消息传到四川,年迈的陈独秀愤慨地指出:“我还要说到我们的周作人先生在日本帝国主义的枪尖指挥下,在日本帝国主义走狗中国的汉奸卖国贼领导之下高谈中国文化再生,这不能不是人类文化之奇耻大辱!因此我不能不为周作人先生惋惜,严格地说,应该是斥责而不是惋惜,虽然他是我多年尊敬的老朋友。”对此,周作人始终保持着沉默,没有公开表明态度。

神秘的枪击案

是南下参加抗敌建国工作,还是继续留在北平?犹豫不决时,1939年元旦突发的枪杀事件迫使周作人迅速作出抉择。据周作人自己回忆:“那天上午大约九点钟,燕大的旧学生沈启无来贺年,我刚在西屋客室中同他谈话,工役徐田来说有天津中日学院的李姓求见,我一向对于来访的无不接见,所以便叫请进来。只见一个人进来,没有看清他的面貌,只说一声‘你是周先生吗?’便是一手枪。”

枪弹为上衣纽扣所阻,只是擦伤了皮肤,未中要害,但是,周作人的车夫为救周作人而亡。此刺杀案一直未能破案。据抗战胜利后周作人在受审时供称, “大概是日本人主使的”。周作人这次遭遇枪击后,非常震惊和恐慌,他说,“虽然没有被损害着,警察局却派了三名侦缉队员来住家里,外出也总跟着一个人,所以连出门的自由也没有了”。这对周作人是很大的威胁。周作人在后来受审时供认,行刺事件是他失足公开做汉奸的一大原因。在遇刺的10多天后,接受了伪北京大学的任命,出任伪北大图书馆馆长之职。

半只腿入水的周作人终于完全下水了。此后,越陷越深。

为伪政府效力

1939年3月28日,周作人接受伪北大文学院筹备员职务。8月,周作人出任伪北大教授兼该伪校文学院院长。9月3日,周作人参加东亚文化协会文学部会议,成为“东亚文化协议会”成员。1940年3月,汪伪国民政府成立,北平的伪临时政府解散,另设伪华北政务委员会,汤尔和任该伪政务委员会的教育总署督办。11月,汤尔和病死,继任乏人,汤尔和在临死前力荐周作人出任。

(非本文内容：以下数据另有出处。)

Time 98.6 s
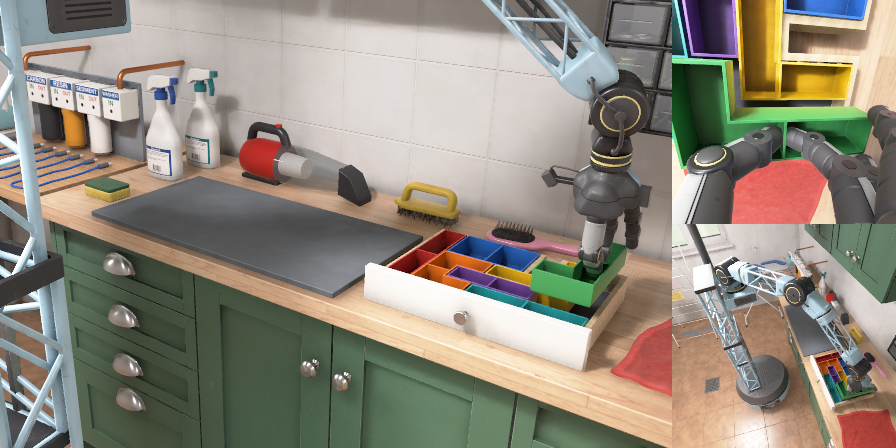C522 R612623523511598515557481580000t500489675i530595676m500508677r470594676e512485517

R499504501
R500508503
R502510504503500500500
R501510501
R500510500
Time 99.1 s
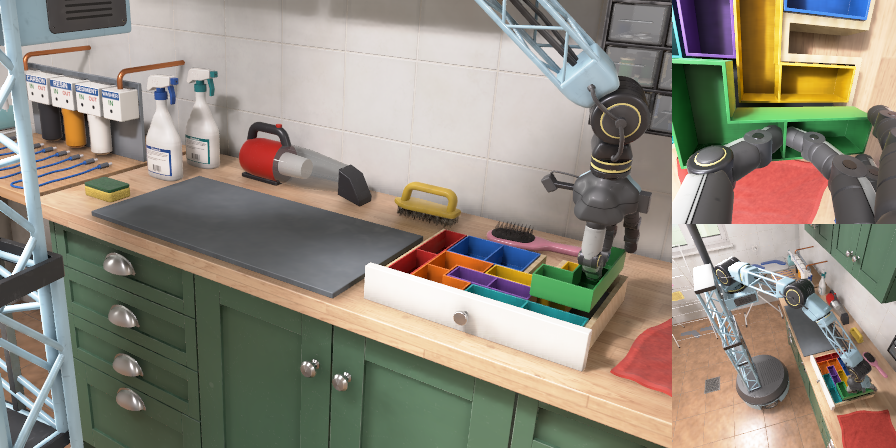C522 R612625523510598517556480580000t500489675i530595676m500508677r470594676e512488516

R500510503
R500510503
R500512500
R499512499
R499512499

1941年1月,周作人升任伪华北政务委员会委员、常务委员兼伪教育总署督办,又兼任“剿共”委员会委员、新民总会委员。4月,周作人以督办身份出访日本。同年10月,周作人兼任伪东亚文化协议会会长,又任伪华北政务委员会咨询委员会委员。11月,周作人去苏北视察治安强化运动,为确立日伪治安效力。

1942年4月,周作人出任伪北平图书馆馆长。5月,为庆祝伪“满洲帝国”十周年纪念,周作人随同汪精卫赴满访问,在新京(今长春),周作人同汪精卫拜会伪满洲国傀儡政府主席溥仪。 同月,周作人前往南京庆祝汪精卫六十大寿。9月,伪华北作家协会成立,周作人任评议会主席。12月,周作人出任伪华北中华民国新民青少年团中央统监部副统监,并以副统监身份穿着日本式军装,戴着日本式帽子,陪同正统监王揖唐一起主持检阅了在北平天安门的所谓“青少年团”训练的分列式。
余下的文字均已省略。